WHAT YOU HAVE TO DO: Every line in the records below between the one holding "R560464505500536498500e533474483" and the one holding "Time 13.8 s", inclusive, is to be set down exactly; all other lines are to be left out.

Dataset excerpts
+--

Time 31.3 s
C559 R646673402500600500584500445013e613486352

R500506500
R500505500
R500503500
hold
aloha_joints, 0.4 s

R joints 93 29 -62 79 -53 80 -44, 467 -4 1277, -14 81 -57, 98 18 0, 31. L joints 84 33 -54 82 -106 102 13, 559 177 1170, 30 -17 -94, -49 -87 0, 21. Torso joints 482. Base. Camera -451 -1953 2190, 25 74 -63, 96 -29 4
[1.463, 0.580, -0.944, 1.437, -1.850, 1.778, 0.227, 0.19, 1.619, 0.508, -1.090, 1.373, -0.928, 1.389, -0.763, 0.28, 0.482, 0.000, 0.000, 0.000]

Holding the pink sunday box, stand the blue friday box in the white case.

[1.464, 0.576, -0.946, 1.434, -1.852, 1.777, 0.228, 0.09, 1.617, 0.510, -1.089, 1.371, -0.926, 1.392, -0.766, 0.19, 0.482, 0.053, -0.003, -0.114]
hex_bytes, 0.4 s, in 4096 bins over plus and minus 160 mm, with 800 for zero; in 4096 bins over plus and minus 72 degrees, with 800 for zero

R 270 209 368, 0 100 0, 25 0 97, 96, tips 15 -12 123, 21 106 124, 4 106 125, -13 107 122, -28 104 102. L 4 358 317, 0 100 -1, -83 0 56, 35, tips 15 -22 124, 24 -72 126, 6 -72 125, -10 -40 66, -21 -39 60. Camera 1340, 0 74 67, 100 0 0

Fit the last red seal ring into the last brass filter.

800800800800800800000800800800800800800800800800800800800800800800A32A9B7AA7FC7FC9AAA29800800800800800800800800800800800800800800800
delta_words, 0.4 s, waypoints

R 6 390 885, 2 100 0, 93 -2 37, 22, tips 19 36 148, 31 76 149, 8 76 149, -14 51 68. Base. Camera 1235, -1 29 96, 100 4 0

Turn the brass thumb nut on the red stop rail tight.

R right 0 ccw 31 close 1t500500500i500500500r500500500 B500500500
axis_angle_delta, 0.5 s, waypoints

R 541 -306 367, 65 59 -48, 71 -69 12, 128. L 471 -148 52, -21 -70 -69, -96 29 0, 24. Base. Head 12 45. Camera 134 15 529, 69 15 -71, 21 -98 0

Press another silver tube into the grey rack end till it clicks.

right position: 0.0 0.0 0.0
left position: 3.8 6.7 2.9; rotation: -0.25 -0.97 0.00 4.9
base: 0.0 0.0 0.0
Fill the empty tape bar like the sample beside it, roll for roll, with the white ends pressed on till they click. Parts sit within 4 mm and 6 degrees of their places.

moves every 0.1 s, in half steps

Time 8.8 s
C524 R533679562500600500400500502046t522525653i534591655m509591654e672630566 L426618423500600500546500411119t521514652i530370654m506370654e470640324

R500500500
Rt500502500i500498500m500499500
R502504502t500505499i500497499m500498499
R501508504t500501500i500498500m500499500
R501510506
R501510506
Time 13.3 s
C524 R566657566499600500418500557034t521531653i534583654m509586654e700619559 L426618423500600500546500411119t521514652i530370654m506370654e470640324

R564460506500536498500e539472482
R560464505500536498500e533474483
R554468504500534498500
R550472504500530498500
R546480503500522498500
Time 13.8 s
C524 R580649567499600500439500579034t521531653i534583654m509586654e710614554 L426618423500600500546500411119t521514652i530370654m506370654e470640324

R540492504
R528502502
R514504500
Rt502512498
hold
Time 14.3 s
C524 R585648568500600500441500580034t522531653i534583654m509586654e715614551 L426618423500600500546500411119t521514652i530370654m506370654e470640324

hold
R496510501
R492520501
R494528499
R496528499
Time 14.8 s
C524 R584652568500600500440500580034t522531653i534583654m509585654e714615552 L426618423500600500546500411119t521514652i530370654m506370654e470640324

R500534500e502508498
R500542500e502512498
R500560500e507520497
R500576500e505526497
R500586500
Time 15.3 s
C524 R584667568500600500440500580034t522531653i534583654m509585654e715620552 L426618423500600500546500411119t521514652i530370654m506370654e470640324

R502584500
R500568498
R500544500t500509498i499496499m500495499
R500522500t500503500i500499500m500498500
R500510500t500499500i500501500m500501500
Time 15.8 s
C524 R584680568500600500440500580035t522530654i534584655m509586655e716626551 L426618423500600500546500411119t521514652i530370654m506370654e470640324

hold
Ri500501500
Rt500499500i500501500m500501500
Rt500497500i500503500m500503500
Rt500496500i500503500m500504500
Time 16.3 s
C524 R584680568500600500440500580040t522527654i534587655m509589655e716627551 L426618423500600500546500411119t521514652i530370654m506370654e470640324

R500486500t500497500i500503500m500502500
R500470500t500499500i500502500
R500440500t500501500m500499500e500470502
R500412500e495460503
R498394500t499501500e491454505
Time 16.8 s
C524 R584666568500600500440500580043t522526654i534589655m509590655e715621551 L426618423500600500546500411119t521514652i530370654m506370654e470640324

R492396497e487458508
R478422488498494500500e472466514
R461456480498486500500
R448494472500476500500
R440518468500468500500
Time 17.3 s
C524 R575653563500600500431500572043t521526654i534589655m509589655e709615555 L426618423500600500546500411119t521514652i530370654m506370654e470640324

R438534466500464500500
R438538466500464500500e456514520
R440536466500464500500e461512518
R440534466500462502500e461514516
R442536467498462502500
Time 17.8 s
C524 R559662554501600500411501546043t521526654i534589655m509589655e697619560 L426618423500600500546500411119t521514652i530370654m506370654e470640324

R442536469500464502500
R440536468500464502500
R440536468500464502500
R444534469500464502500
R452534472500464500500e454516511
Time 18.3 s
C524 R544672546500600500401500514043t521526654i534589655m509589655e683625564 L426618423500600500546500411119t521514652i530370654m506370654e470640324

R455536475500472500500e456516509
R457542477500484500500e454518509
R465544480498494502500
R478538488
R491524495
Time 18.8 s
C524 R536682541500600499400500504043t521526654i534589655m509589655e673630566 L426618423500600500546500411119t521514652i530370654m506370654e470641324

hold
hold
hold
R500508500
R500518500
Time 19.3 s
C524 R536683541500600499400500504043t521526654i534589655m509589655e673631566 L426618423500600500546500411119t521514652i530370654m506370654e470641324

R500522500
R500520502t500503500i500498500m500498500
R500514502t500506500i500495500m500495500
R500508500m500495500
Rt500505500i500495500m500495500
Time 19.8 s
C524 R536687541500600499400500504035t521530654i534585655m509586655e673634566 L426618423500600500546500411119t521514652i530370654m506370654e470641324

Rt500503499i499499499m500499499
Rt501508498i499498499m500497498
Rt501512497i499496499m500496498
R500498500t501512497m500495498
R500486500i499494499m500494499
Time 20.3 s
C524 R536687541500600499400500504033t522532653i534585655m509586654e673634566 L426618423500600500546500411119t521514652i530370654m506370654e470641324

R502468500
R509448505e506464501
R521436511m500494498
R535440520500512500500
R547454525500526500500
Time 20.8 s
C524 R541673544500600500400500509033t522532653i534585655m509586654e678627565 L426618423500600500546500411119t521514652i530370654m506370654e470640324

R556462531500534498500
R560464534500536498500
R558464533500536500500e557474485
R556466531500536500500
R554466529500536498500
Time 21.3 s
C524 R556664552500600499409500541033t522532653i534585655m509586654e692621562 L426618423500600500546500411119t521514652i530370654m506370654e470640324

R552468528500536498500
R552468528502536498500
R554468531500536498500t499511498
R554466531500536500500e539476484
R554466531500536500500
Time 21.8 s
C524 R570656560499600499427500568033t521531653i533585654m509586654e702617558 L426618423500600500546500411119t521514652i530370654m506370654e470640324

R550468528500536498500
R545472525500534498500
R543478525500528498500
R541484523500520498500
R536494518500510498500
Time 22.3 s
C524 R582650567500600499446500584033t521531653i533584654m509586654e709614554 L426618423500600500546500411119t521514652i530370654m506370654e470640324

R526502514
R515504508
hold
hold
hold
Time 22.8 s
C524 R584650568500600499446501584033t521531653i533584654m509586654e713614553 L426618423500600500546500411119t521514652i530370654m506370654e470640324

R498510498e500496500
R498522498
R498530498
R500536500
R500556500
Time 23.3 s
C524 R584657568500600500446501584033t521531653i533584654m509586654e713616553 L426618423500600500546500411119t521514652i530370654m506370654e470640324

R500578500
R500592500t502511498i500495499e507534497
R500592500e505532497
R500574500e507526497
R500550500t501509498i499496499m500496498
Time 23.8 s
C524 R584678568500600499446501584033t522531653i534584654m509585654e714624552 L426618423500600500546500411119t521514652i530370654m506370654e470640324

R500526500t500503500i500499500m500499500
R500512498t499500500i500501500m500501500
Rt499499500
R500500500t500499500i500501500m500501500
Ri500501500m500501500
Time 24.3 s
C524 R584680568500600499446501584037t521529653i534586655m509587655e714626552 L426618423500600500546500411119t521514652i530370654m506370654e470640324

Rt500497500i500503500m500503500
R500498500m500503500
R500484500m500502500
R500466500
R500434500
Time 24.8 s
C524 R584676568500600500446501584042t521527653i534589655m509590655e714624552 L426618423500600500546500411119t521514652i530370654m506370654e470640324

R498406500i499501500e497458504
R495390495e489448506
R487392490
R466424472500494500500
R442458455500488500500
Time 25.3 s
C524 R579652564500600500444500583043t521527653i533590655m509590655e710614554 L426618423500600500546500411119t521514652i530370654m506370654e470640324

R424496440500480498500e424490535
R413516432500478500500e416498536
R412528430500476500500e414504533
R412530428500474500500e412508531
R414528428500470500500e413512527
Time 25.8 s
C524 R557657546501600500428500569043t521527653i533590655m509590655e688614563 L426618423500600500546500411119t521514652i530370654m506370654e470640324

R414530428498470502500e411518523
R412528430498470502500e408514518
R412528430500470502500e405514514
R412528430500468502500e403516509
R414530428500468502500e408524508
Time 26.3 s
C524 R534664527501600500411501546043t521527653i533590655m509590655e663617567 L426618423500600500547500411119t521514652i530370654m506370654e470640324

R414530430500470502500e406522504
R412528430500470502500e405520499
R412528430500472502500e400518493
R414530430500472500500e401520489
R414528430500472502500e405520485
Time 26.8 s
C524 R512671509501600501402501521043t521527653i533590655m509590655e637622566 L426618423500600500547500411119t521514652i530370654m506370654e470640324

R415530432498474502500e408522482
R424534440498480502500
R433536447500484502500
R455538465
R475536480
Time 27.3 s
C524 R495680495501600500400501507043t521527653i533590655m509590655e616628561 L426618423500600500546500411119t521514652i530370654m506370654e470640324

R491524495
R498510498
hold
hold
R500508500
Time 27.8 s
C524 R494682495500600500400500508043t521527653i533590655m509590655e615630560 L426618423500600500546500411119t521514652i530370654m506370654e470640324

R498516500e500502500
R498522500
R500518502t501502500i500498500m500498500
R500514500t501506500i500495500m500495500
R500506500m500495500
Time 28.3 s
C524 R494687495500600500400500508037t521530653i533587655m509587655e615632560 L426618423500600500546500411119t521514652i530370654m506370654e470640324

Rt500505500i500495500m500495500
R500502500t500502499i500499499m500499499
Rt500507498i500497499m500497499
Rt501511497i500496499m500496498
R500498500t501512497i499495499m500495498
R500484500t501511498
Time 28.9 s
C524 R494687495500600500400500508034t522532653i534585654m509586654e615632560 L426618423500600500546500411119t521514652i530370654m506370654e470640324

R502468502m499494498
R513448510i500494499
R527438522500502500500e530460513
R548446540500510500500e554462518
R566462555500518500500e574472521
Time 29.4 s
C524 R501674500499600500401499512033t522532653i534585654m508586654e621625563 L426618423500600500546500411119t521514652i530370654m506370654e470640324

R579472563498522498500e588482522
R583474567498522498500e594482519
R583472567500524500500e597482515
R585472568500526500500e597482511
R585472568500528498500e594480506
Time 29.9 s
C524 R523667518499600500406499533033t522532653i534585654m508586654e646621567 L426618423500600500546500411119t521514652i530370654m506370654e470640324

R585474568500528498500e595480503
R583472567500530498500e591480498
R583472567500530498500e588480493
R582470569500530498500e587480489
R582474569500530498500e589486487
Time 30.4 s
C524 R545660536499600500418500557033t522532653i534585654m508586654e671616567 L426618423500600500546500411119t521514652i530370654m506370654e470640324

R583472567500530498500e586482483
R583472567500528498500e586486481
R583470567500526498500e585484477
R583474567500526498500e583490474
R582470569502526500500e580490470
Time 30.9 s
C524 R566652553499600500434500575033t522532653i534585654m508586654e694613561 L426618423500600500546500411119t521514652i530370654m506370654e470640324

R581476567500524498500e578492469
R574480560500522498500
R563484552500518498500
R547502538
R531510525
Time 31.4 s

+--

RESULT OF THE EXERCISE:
R560464505500536498500e533474483
R554468504500534498500
R550472504500530498500
R546480503500522498500
Time 13.8 s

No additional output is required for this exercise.